Estive em Winchester, a primeira capital da Inglaterra ainda no tempo dos saxões. Preciso dizer que foi uma das cidadezinhas mais agradáveis em que já estive. As construções medievais, a Catedral, as ruínas, os parques… a sensação é de ter voltado no tempo. Coloquei as imagens pequenas porque tinha muita coisa, mas se você quiser pode clicar nelas para visualizá-las em tamanho maior.

Fomos parar em Winchester sem querer, no final de um domingo em que tínhamos visitado vários aeroclubes. Já passava das 17h e já estava quase tudo fechado.
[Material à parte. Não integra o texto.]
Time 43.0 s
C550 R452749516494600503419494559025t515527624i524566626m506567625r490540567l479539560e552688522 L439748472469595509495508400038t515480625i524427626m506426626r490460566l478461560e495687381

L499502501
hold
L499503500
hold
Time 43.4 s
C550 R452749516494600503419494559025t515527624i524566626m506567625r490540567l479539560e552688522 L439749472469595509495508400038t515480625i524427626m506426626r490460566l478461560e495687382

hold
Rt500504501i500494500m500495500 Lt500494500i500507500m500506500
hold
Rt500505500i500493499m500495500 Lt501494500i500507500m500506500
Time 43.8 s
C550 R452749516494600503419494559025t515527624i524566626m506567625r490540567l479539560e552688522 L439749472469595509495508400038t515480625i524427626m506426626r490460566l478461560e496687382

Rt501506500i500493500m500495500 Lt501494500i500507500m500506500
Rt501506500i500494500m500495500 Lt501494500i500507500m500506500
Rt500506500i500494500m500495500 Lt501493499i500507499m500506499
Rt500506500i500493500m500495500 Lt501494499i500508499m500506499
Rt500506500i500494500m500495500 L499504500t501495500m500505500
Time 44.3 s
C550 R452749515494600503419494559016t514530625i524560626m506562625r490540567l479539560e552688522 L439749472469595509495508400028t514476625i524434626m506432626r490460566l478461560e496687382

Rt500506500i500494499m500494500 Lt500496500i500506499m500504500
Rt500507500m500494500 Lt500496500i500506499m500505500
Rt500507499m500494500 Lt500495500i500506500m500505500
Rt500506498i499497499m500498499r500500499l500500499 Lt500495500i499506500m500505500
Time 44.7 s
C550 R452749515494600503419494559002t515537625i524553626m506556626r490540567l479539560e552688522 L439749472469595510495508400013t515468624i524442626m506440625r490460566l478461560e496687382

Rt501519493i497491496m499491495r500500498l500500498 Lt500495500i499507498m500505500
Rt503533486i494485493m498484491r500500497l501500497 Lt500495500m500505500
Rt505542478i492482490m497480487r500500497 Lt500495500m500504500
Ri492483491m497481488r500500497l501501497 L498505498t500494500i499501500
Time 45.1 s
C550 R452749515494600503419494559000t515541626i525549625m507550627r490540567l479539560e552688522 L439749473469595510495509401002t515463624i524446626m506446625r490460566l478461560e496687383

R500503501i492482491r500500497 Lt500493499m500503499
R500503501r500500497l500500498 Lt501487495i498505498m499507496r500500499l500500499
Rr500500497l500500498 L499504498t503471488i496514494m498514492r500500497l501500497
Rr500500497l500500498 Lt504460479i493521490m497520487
Demos uma volta pelos principais pontos, pelo centro e jantamos por lá, mas tinha tanta coisa bacana pra ver que voltei pra uma segunda visita três dias depois! 🙂 Ainda mais depois que descobri que ali estava a Távola Redonda do Rei Arthur!!!

Pra chegar lá é bem fácil. A estação de trem de Winchester fica bem no centro da cidade e todas as atrações são bem próximas, praticamente dentro de um círculo.

Saindo da estação, recomendo que você vá primeiro visitar The Great Hall, que fica à três quadras, iniciando assim um circuito fácil de seguir. Eu não sabia disso e fui até o Centro de Informações Turísticas, que fica láááááá do outro lado, atrás de um mapa e voltei. Muito útil o mapa, mas você pode pegá-lo quando passar em frente ao Guildhall a caminho das outras atrações.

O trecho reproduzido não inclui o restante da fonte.